In spite of his disastrous Newport Festival appearance, Dylan was convinced he should continue his new rock'n'roll direction, particularly given the success of
Highway 61 Revisited
. But it would have to be better planned than at Newport. Accordingly, acting on the advice of Albert Grossman's secretary Mary Martin, he checked out a Canadian rock band, Levon & The Hawks, who had recently split from '50s rockabilly singer Ronnie Hawkins. Tight and disciplined, without sacrificing any of their essential wildness, the band's chops had been honed to a fine cutting-edge by years of one-night stands in clubs and juke-joints around the South and up in Canada, which native Arkansan Hawkins had made his base. Dylan was impressed, and midway through August he called them at Tony Mart's Nite Spot at Somers Point on the Jersey Shore, with an offer to back him at the Hollywood Bowl. “Who else is on the bill?” asked the drummer, Levon Helm. “Just us,” answered Dylan.

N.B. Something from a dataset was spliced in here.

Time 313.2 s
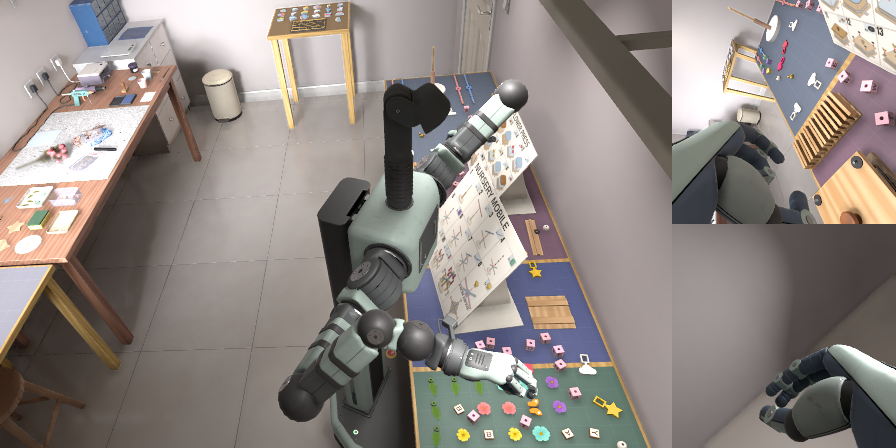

“We had just come from Arkansas,” recalls guitarist Robbie Robertson. “We were in a place near Atlantic City, a nice resort place to play, and we were going to try and do some stuff with Sonny Boy Williamson, even though it was a pretty off-the-wall idea for blacks and whites to be playing together at the time. So we went up to play this resort, to cool out a little, and it was there that we were contacted to meet with Bob. I went and met him and we talked about the possibilities and played a little music, and one thing led to another.”

Initially, only Robbie and Levon were hired, joining Al Kooper and organist Harvey Brooks for a late August concert at Forest Hills Stadium, New York. The reaction was mixed—not as virulent as at Newport, but with a substantial proportion of dissenters. To silence the catcalls, Dylan had his band play the intro to ‘Ballad Of
A Thin Man' for what seemed like an eternity, and eventually most of the crowd were won over, rushing the stage during ‘Like A Rolling Stone' and knocking Kooper's chair out from under him. “Kooper and I just looked at each other and laughed,” recalls Harvey Brooks. “We were having the time of our lives. It was fun, gleeful, from the heart, exciting—an experience we'd never had before.” Onstage, a laughing Dylan turned round to Levon Helm and shouted, “Looks like the attack of the beatniks around here!” The Hollywood Bowl show a few days later was even better received, but following that, both Brooks and Kooper were replaced by the rest of the Hawks. The whole band decamped for a week of rehearsals in Toronto, where the Hawks' tailor, Lou Myles, also ran up an outrageous brown houndstooth check suit for Dylan.

Through the rest of that Fall, Dylan and The Hawks toured the American heartland with a series of pioneering shows that brought high-volume rock'n'roll to the country's old sports arenas, where Robertson's guitar would “reverberate around the big concrete buildings like a giant steel bullwhip,” according to Levon Helm's autobiography
This Wheel's On Fire
. But the constant booing finally got to Helm, who quit the group prior to the 1966 world tour, being replaced by Mickey Jones (later to play the role of Tim Allen's ZZ Top-lookalike TV-show sidekick in the situation comedy
Home Improvement
). Things didn't improve outside America, however.